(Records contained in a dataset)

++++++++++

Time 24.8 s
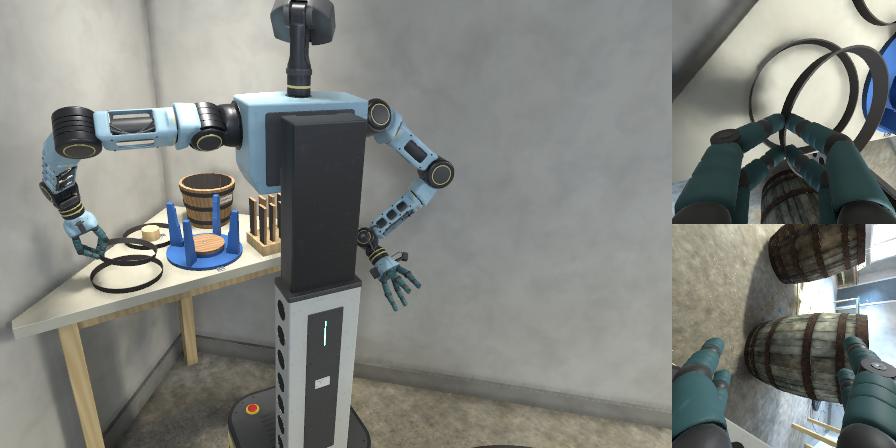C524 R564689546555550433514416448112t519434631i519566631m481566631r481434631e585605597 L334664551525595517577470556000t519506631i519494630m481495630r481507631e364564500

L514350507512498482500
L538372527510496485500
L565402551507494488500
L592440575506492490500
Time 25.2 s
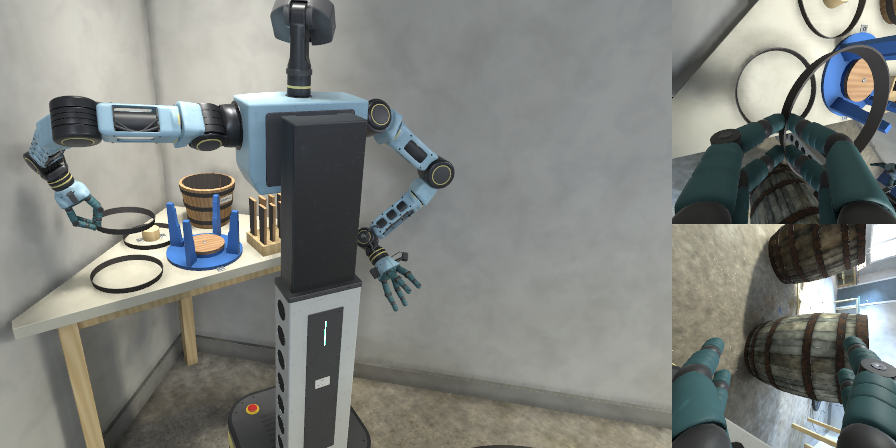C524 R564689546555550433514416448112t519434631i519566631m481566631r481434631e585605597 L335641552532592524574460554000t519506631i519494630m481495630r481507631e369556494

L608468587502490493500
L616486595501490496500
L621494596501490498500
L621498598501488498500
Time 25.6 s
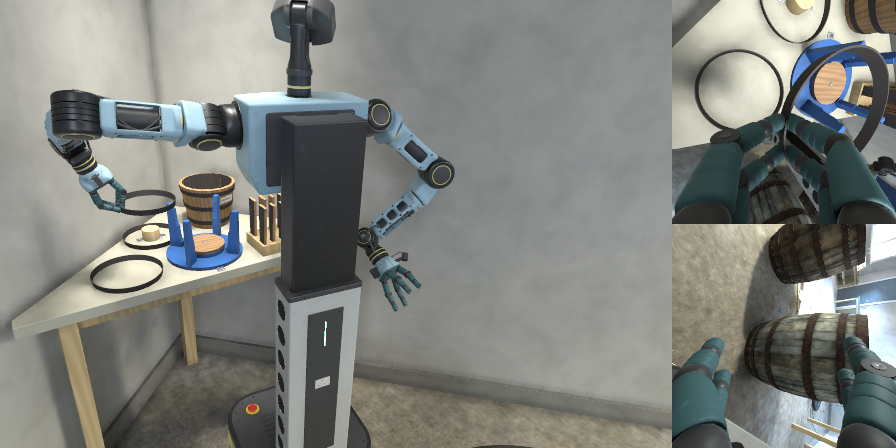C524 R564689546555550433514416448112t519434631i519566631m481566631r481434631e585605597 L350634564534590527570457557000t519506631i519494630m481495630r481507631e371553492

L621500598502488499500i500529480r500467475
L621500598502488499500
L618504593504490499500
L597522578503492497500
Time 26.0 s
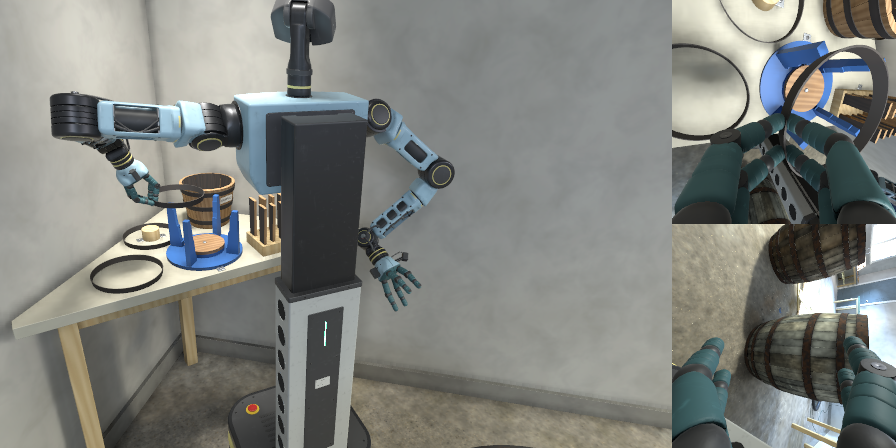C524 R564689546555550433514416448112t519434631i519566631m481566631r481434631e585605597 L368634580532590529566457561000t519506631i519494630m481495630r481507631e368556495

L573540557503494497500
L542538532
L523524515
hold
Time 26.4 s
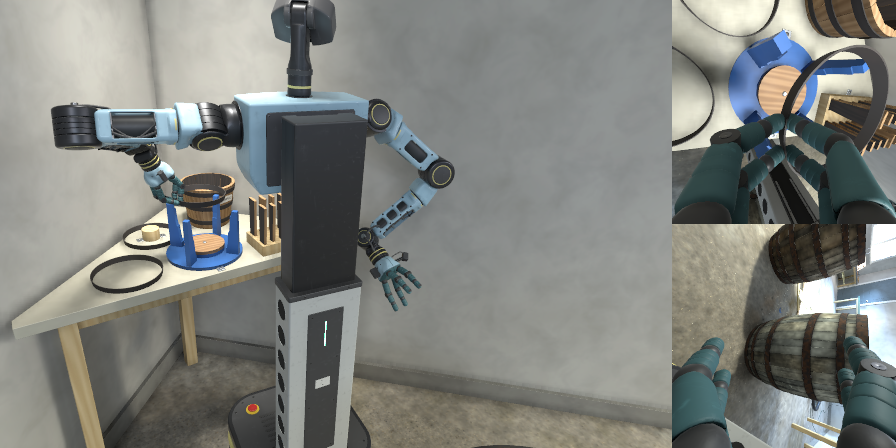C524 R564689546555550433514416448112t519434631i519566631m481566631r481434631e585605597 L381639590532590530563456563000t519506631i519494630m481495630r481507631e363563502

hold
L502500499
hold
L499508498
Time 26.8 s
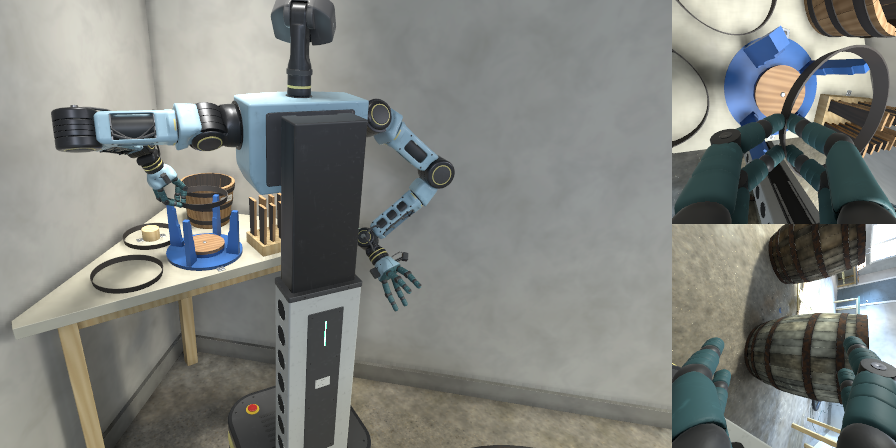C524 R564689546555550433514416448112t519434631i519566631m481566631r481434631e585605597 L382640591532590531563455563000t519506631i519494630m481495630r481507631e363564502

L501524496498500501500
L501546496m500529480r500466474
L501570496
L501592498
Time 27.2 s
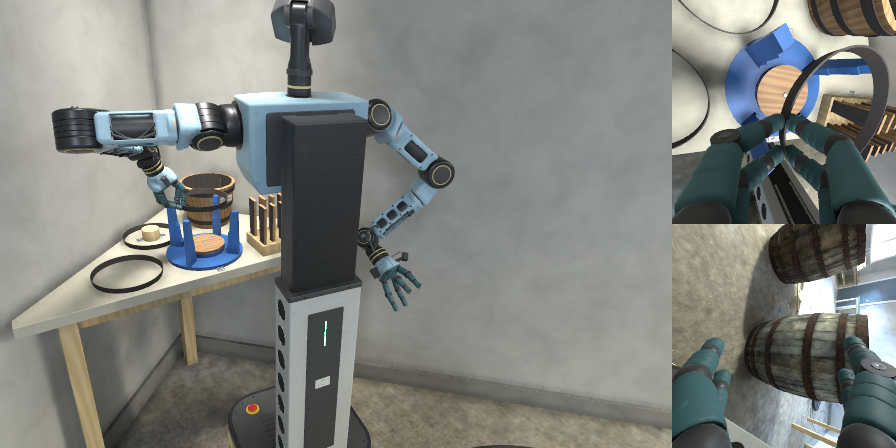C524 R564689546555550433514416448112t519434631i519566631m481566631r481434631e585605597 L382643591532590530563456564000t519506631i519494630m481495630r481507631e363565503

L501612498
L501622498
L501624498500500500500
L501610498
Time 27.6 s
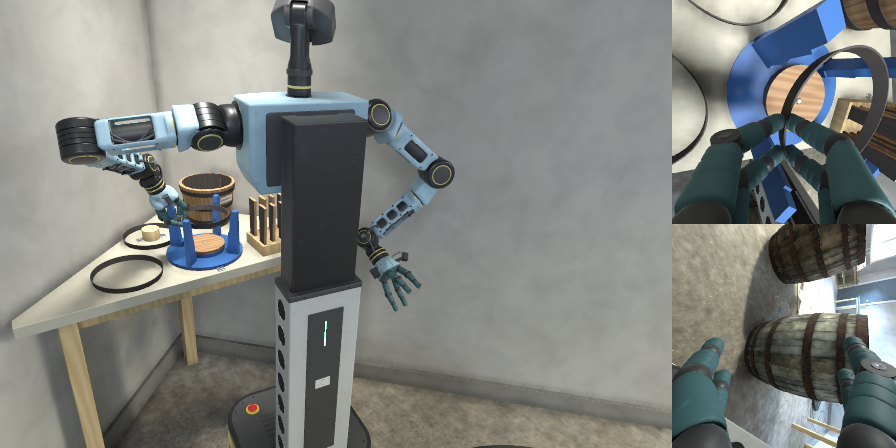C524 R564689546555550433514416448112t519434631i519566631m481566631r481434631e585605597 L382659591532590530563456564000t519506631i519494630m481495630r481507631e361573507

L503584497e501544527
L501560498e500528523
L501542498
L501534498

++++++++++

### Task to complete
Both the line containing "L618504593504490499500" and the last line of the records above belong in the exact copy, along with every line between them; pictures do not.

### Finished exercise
L618504593504490499500
L597522578503492497500
Time 26.0 s
C524 R564689546555550433514416448112t519434631i519566631m481566631r481434631e585605597 L368634580532590529566457561000t519506631i519494630m481495630r481507631e368556495

L573540557503494497500
L542538532
L523524515
hold
Time 26.4 s
C524 R564689546555550433514416448112t519434631i519566631m481566631r481434631e585605597 L381639590532590530563456563000t519506631i519494630m481495630r481507631e363563502

hold
L502500499
hold
L499508498
Time 26.8 s
C524 R564689546555550433514416448112t519434631i519566631m481566631r481434631e585605597 L382640591532590531563455563000t519506631i519494630m481495630r481507631e363564502

L501524496498500501500
L501546496m500529480r500466474
L501570496
L501592498
Time 27.2 s
C524 R564689546555550433514416448112t519434631i519566631m481566631r481434631e585605597 L382643591532590530563456564000t519506631i519494630m481495630r481507631e363565503

L501612498
L501622498
L501624498500500500500
L501610498
Time 27.6 s
C524 R564689546555550433514416448112t519434631i519566631m481566631r481434631e585605597 L382659591532590530563456564000t519506631i519494630m481495630r481507631e361573507

L503584497e501544527
L501560498e500528523
L501542498
L501534498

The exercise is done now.